Regressing Deterministic Plans for MDP Function Approximation
- Andrey Kolobov ,
- Mausam ,
- Daniel S. Weld
ICAPS 2008 Workshop on A Reality Check for Planning and Scheduling Under Uncertainty |
Most dynamic programming methods for solving MDPs store the value function explicitly as a table of state-value pairs. However, since the size of the state space is exponential in the number of state variables, these methods often run out of memory even on medium-sized problems. In response, researchers have suggested two ways to learn a compact approximation of the value function, either by combining a set of basis functions or by abstraction. While these methods have proved successful in continuous domains and in a few logically-specified domains with regular structure, noone has successfully applied them to probabilistic IPC domains.

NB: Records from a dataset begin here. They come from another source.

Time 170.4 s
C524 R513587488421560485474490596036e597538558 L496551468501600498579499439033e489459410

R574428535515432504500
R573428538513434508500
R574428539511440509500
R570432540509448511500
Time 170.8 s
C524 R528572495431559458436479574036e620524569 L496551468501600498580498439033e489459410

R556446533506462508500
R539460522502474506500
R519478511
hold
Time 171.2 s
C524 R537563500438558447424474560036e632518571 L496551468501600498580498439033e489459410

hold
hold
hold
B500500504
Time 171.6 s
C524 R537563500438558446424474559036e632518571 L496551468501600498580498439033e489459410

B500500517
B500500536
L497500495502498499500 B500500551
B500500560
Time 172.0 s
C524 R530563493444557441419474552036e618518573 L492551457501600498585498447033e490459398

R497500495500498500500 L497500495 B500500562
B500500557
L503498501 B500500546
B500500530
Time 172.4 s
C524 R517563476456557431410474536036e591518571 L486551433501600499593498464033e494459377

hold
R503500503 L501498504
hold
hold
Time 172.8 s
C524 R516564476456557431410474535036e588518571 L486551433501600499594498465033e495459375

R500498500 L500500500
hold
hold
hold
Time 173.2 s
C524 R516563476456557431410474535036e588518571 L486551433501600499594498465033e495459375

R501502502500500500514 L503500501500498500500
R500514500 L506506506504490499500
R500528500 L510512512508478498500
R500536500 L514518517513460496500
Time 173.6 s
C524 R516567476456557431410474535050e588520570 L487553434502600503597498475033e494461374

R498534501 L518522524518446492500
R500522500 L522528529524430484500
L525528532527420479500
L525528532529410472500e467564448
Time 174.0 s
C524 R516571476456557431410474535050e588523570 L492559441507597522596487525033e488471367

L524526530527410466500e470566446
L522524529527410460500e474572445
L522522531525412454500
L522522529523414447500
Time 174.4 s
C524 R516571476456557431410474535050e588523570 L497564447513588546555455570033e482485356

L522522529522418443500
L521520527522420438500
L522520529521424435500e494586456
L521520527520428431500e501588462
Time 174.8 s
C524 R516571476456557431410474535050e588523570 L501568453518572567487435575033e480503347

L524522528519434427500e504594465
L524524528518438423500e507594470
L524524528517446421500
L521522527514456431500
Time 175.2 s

This paper fuses these two paradigms into a novel valuefunction approximation scheme, which enables the solution of large problems from the Competition. Our method, RETRASE, has three steps. First, we use a fast classical planner, such as LPG-d, to generate a set of diverse plans for a determinized version of the probabilistic domain. Next, we regress these plans to generate a small set of basis functions, which induce overlapping neighborhoods over the state space. Third, we use a modified RTDP procedure to learn weights for each basis function (not for the whole space of reachable states). Finally, an agent can execute in the domain by using applicable basis functions to estimate the value of destination states and choose a good policy. Preliminary experiments show that RETRASE performs well on hard problems that challenge other planners.